Gangs of Wasseypur, stillsFlashes- Gangs of Wasseypur stillsThe film follows the decades-spanning story of two feuding families, most notably that of Sardar Khan (played by Manoj Bajpayee), a man seeking blood vengeance against Ramadhir Singh (Tigmanshu Dhulia), a ruthless and powerful politician who assassinated Khan’s father. This blood feud spans generations, pulling in Khan’s sons, especially Danish (Vineet Kumar Singh) and Faizal (Nawazuddin Siddiqui), as circles of violence, revenge and shifting alliances unspool.
This sprawling story is vibrantly brought to life by Rajeev Ravi’s punchy cinematography. Ravi uses harsh light, handheld camera, and covering sets to take the audience deeper and closer into the anarchic and brutal Wasseypur. His images strike a balance between gritty realism and bold aesthetics, connecting the dark humor and emotional power that characterize the movie.
Key stills from Gangs of Wasseypur Not just his characters, even the key stills of Manoj Bajpayee from his most memorable roles still vibrantly exude these aspects: Sardar Khan is caught midway through an expression, with the light playing on his face and the darkness shading it. Another iconic still is of Nawazuddin Siddiqui’s Faizal Khan, angry barely simmering beneath his intense gaze surrounded by chaos and anguish. Busy marketplaces and cramped alleyways, authentically rendered, serve as emblems of the film’s claustrophobic tension and relentless violence.
In the end, the stills of Gangs of Wasseypur are as exciting as ever and truly summarize the depth of the ill, the kind of notorious competition on display and the sheer brutal nature of power as well as revenge in this unforgiving world.
Director Alejandro González Iñárritu’s 2000 film Amores perros (roughly translated as “Love’s a Bitch”; screenplay by Guillermo Arriaga) is a rough tale of interlinked lives set in Mexico City. Renowned for his high-octane, emotional storytelling Iñárritu brings themes of love, violence and destiny together in an astonishing work of creativity.
Mixing Odessa is a town that intersects three tales that combine through a car accident.

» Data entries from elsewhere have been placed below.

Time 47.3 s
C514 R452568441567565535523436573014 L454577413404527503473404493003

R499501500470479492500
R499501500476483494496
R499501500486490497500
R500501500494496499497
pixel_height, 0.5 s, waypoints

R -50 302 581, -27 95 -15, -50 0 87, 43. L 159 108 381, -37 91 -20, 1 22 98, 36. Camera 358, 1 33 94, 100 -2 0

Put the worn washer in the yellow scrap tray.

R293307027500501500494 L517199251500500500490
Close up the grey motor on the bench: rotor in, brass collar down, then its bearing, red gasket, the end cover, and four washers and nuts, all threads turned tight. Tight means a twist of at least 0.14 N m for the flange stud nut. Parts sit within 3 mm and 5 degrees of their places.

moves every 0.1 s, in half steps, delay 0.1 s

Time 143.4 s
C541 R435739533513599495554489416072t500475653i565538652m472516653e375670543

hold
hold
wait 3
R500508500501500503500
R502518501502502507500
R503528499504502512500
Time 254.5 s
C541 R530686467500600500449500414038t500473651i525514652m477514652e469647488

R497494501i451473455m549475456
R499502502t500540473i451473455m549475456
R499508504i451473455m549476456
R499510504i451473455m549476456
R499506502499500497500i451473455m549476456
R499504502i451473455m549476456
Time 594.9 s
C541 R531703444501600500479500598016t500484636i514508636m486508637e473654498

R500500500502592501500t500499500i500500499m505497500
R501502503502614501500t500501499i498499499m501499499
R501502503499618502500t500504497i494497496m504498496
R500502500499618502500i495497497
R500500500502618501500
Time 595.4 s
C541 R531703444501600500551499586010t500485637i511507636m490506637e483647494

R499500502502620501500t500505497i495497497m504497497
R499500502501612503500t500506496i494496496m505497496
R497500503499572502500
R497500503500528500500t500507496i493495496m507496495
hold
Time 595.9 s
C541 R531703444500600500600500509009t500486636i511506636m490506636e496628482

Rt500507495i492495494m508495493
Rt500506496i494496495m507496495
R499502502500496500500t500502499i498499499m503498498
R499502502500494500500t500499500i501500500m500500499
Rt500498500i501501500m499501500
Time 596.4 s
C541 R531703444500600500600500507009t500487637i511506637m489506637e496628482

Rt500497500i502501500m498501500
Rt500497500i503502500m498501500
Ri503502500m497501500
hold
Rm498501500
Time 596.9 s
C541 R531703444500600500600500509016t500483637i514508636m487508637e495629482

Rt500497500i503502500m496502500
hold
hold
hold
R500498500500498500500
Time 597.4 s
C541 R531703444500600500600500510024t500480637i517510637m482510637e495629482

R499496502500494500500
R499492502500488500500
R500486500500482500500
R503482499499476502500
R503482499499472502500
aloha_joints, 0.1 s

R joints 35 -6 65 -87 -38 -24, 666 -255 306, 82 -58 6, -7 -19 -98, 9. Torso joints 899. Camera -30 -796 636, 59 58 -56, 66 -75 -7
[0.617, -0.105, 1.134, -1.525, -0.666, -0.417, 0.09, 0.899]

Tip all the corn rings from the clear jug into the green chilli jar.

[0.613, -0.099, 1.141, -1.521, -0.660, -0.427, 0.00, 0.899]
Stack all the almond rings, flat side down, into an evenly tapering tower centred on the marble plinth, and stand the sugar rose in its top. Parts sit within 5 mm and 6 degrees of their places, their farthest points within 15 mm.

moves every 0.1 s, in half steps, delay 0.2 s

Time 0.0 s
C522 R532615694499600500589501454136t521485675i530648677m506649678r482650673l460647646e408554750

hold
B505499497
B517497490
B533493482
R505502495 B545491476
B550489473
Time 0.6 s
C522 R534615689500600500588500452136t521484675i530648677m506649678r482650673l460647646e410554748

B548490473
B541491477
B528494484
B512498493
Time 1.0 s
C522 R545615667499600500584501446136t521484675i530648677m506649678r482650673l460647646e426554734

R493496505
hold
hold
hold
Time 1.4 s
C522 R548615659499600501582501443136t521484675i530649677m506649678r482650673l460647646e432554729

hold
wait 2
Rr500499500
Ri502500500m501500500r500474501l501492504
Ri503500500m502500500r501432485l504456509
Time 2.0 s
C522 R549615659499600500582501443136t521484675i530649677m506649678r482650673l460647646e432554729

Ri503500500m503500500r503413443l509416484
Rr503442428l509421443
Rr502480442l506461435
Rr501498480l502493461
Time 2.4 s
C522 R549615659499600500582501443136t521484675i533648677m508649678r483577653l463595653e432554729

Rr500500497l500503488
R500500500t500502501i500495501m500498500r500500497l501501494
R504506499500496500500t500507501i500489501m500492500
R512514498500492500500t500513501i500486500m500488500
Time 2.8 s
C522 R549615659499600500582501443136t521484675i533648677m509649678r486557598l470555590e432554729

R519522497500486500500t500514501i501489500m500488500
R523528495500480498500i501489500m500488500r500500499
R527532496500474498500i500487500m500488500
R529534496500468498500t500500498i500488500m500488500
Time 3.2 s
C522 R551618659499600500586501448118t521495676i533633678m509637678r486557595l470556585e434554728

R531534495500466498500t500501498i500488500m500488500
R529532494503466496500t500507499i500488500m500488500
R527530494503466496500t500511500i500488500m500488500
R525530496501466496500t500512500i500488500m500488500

The plot follows Octavio (Gael García Bernal) who attempts to raise money to elope with his brother’s wife after she suffers a serious injury in a car crash that killed her husband. Running alongside this is the story of Valeria (Goya Toledo), a model whose life changes for the worst after the accident, and El Chivo (Emilio Echevarría), a former guerrilla fighter now working as a hitman whose silent quest for redemption plays out in the dark.
The cinematographer Rodrigo Prieto imbues the story with emotional nuance, shooting the city’s grimy underbelly with both a harsh candor and a kinetic vibrancy. Prieto uses handheld cameras and tight framing a lot (throwing audiences into characters’ often mad worlds). It’s also a vibrant but desaturated color palette which heightens the raw human emotion, often violent, that is on display here.
Some key frames from Amores perros do a tremendous job of capturing these contrasts: Gael García Bernal’s Octavio alone, in contemplation in unforgiving, poorly lit environs that mirror his turmoil. But it’s also a sight to see, her isolated, ambitious Valeria in her palatial apartment, in a richly ornate set that, like in all of Durán’s productions, reflects the character’s loneliness and fragility. In the meantime, images of El Chivo wandering the city’s streets symbolize lonely redemption, anchoring the film’s wrenching meditation on human destiny and the ties that bind.
For ultimately, the stills of Amores perros are an encapsulation of its heady mix of desperation, desire and for the fight to connect in a fundamentally broken world.